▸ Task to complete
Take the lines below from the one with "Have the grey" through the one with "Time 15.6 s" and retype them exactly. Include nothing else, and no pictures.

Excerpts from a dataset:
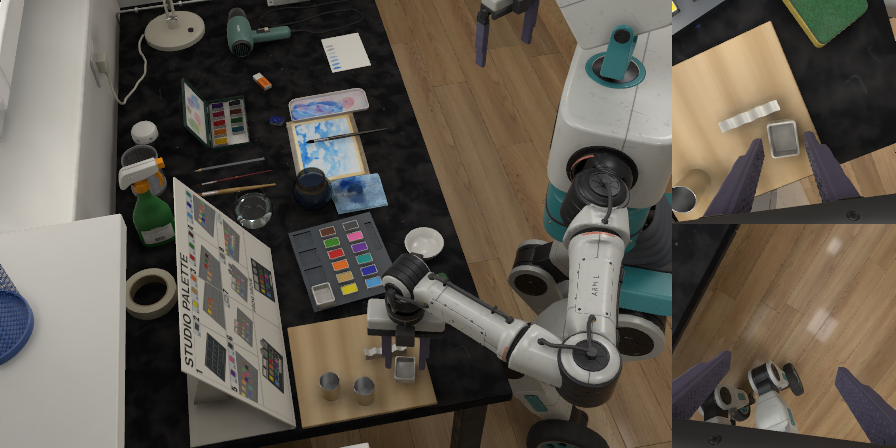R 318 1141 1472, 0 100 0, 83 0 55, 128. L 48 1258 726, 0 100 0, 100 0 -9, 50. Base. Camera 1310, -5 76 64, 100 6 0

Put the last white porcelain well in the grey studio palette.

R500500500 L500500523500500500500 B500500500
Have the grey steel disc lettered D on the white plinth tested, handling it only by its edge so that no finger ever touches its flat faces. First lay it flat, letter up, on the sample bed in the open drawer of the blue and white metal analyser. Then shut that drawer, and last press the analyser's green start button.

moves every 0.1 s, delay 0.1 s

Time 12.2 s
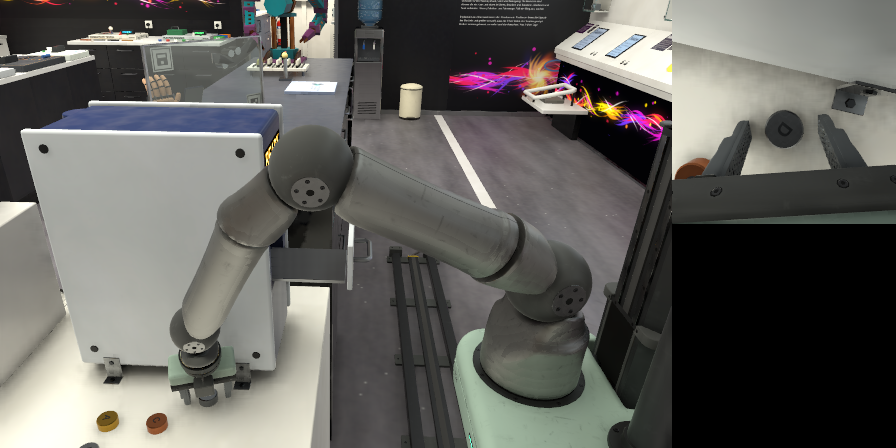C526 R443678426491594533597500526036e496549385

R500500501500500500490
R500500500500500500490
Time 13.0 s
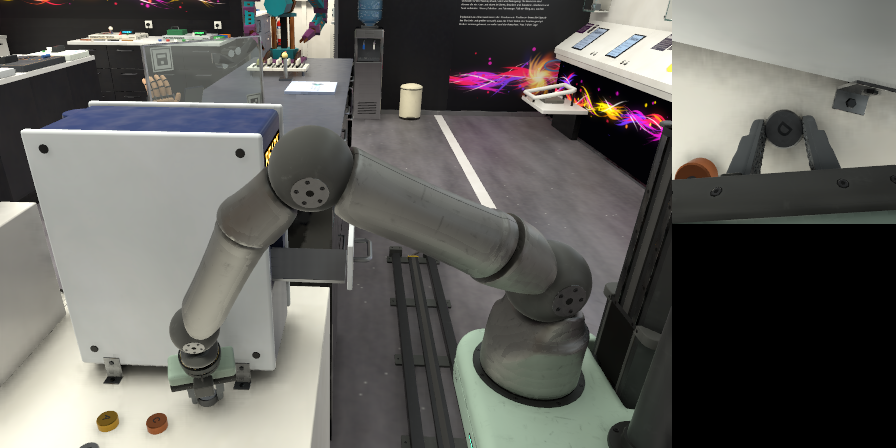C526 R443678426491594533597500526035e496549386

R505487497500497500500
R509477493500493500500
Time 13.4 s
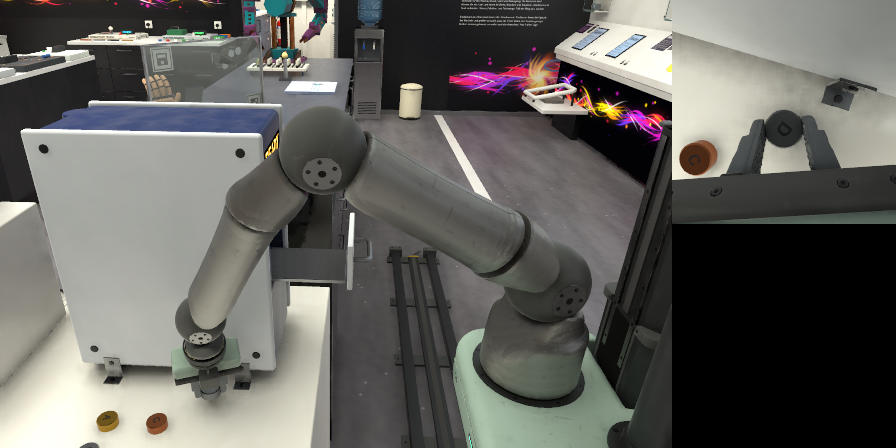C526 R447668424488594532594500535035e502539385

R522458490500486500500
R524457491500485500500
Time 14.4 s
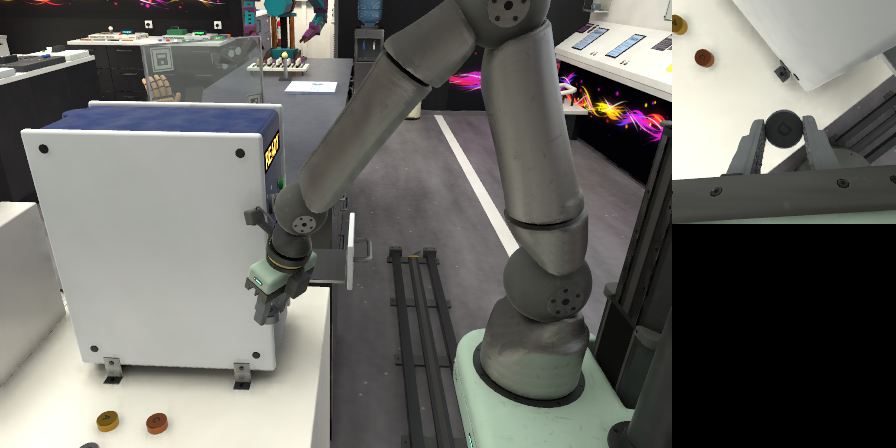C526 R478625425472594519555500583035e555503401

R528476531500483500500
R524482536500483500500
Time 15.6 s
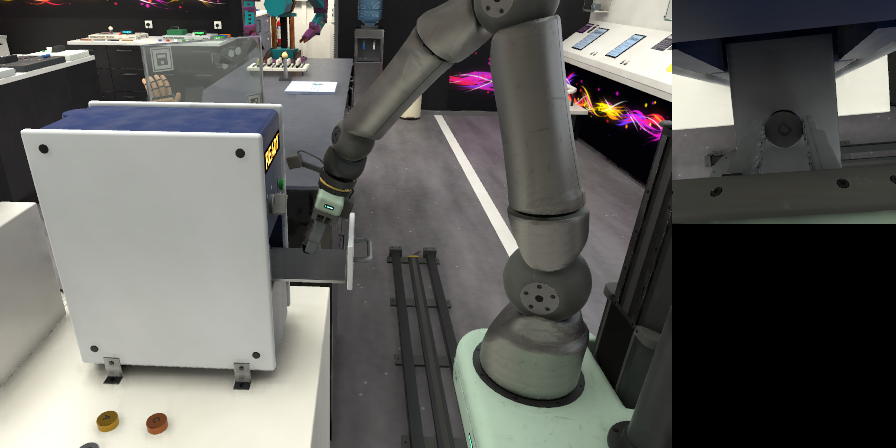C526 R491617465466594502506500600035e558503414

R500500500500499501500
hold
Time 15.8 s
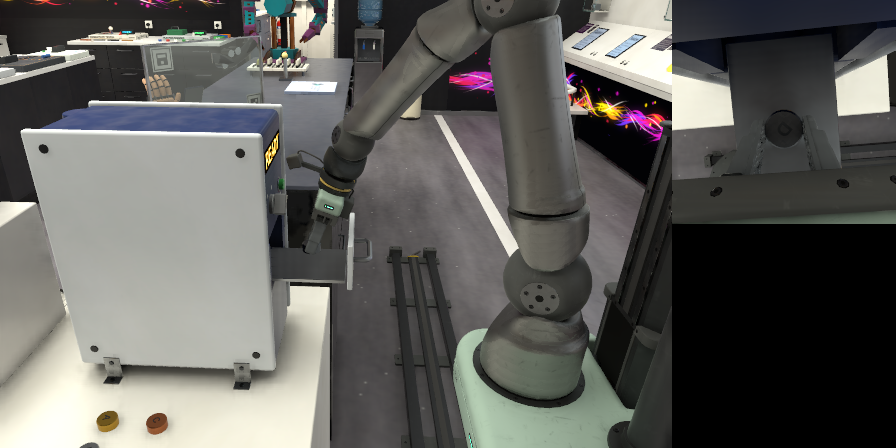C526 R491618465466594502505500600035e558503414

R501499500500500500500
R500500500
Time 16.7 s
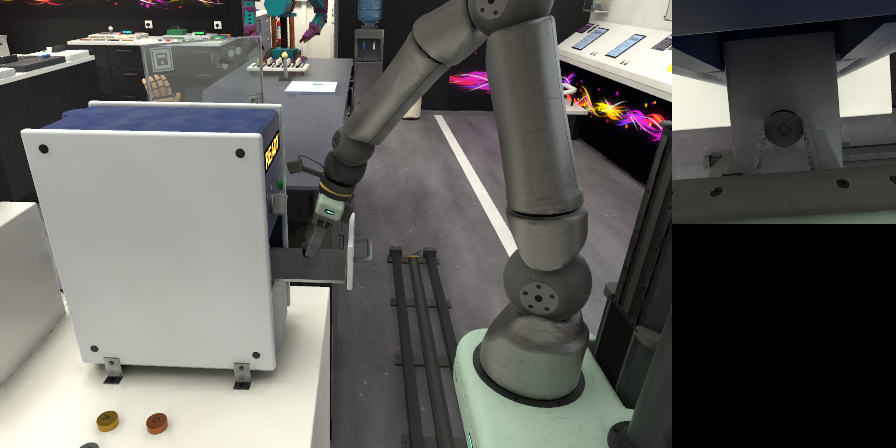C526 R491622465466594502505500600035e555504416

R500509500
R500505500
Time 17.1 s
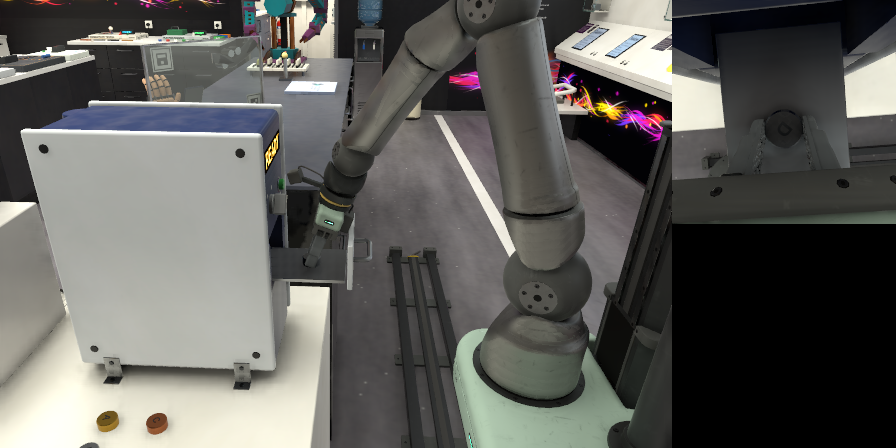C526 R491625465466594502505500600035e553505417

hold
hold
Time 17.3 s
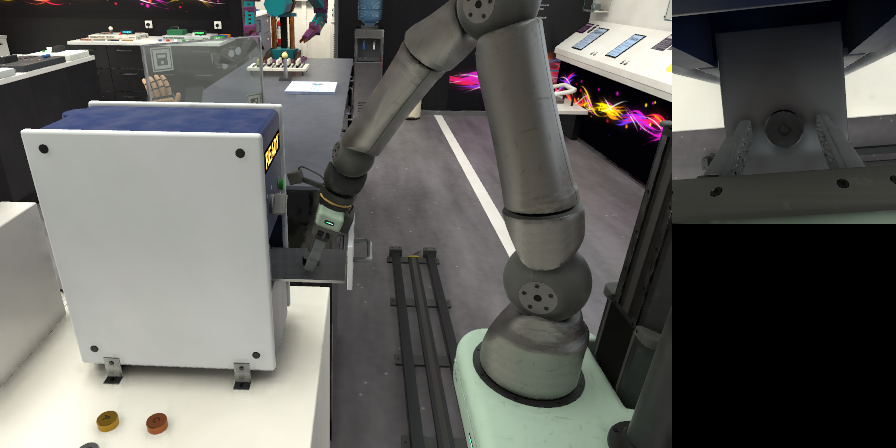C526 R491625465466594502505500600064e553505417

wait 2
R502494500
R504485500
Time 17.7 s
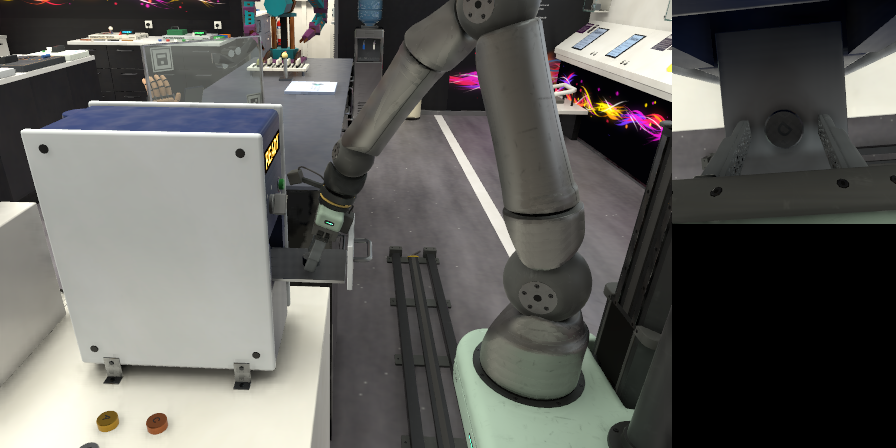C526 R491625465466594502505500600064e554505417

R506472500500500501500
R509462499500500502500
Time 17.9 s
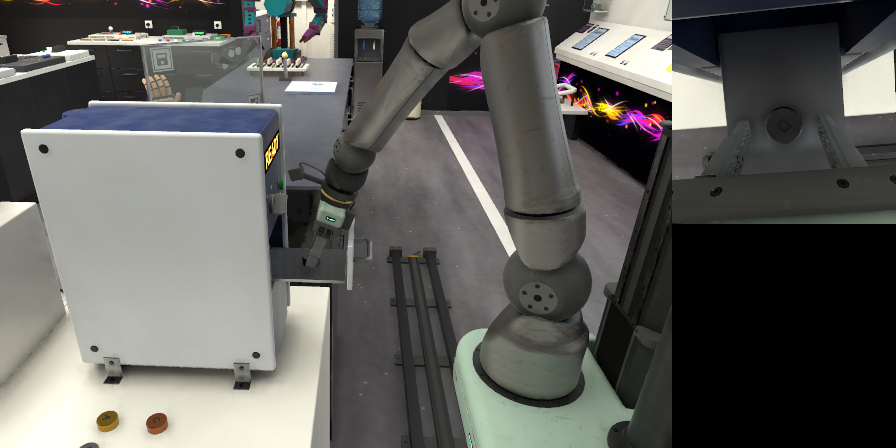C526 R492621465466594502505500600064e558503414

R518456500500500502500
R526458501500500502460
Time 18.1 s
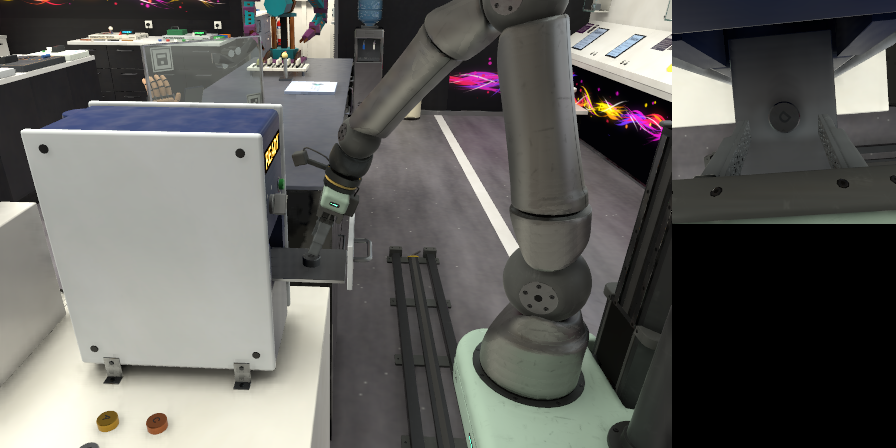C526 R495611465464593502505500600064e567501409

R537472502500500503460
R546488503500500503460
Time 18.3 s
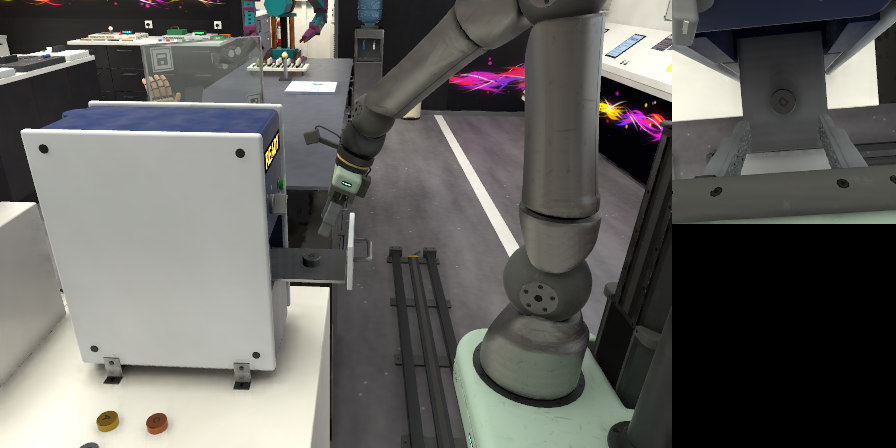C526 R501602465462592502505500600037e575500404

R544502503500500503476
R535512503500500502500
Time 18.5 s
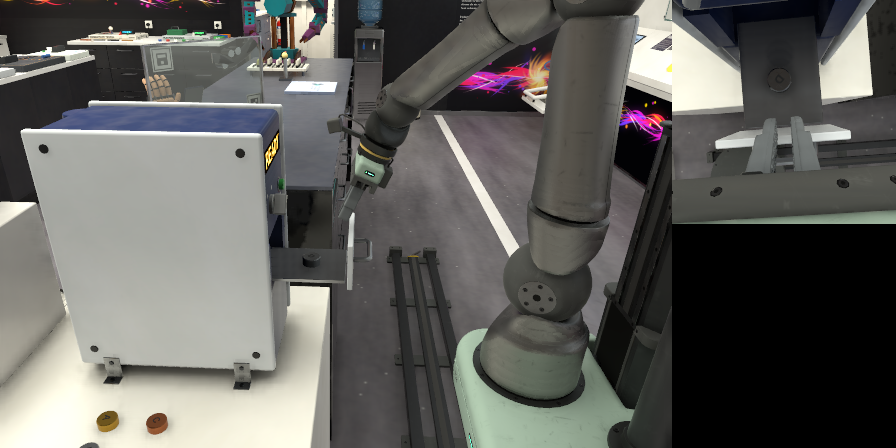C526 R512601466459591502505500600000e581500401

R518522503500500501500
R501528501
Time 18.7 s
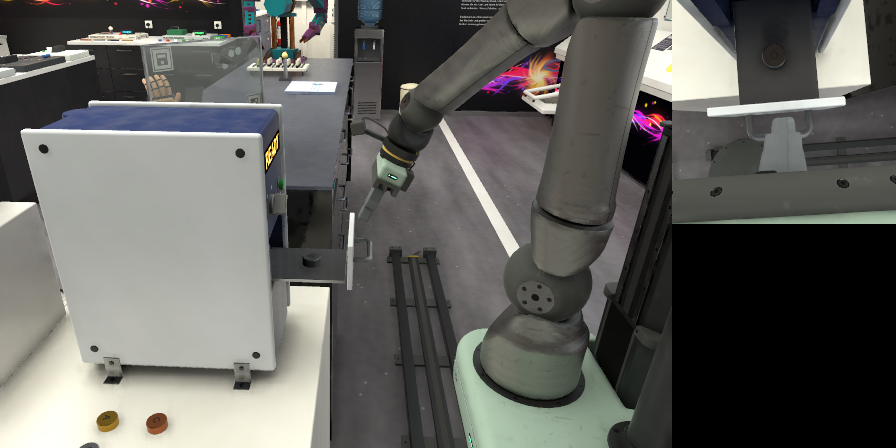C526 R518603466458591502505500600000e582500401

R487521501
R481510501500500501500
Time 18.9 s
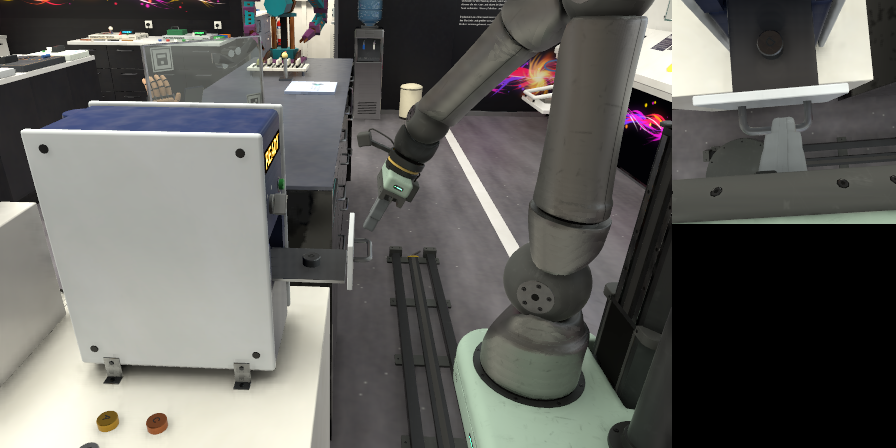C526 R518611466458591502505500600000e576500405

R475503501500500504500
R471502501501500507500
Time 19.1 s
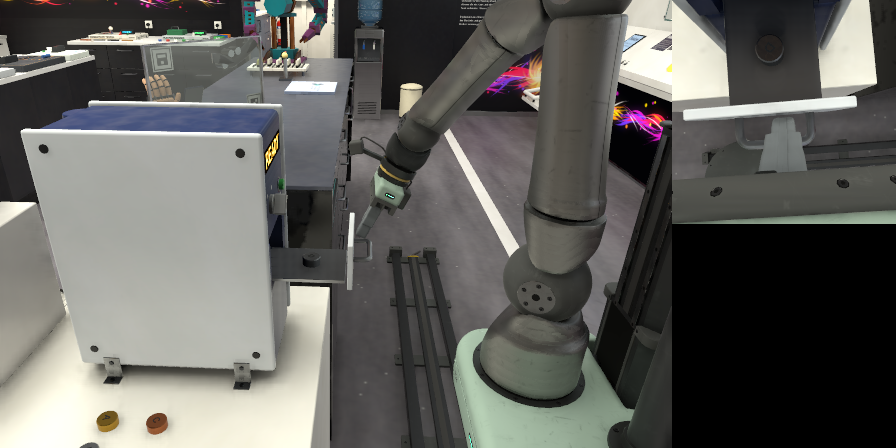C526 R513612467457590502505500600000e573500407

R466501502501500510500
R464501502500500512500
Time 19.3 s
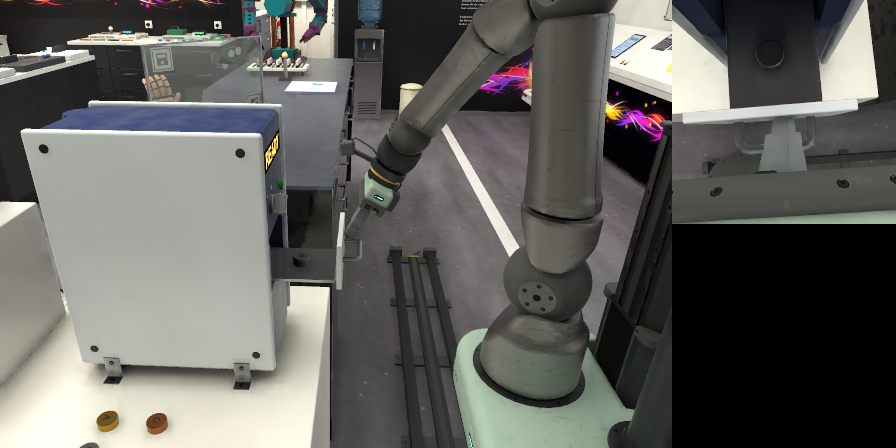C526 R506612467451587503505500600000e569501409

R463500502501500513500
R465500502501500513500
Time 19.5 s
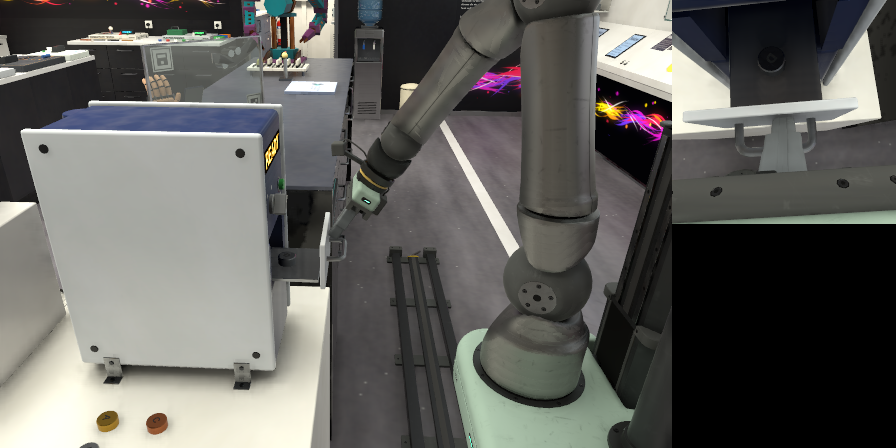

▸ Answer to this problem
Have the grey steel disc lettered D on the white plinth tested, handling it only by its edge so that no finger ever touches its flat faces. First lay it flat, letter up, on the sample bed in the open drawer of the blue and white metal analyser. Then shut that drawer, and last press the analyser's green start button.

moves every 0.1 s, delay 0.1 s

Time 12.2 s
C526 R443678426491594533597500526036e496549385

R500500501500500500490
R500500500500500500490
Time 13.0 s
C526 R443678426491594533597500526035e496549386

R505487497500497500500
R509477493500493500500
Time 13.4 s
C526 R447668424488594532594500535035e502539385

R522458490500486500500
R524457491500485500500
Time 14.4 s
C526 R478625425472594519555500583035e555503401

R528476531500483500500
R524482536500483500500
Time 15.6 s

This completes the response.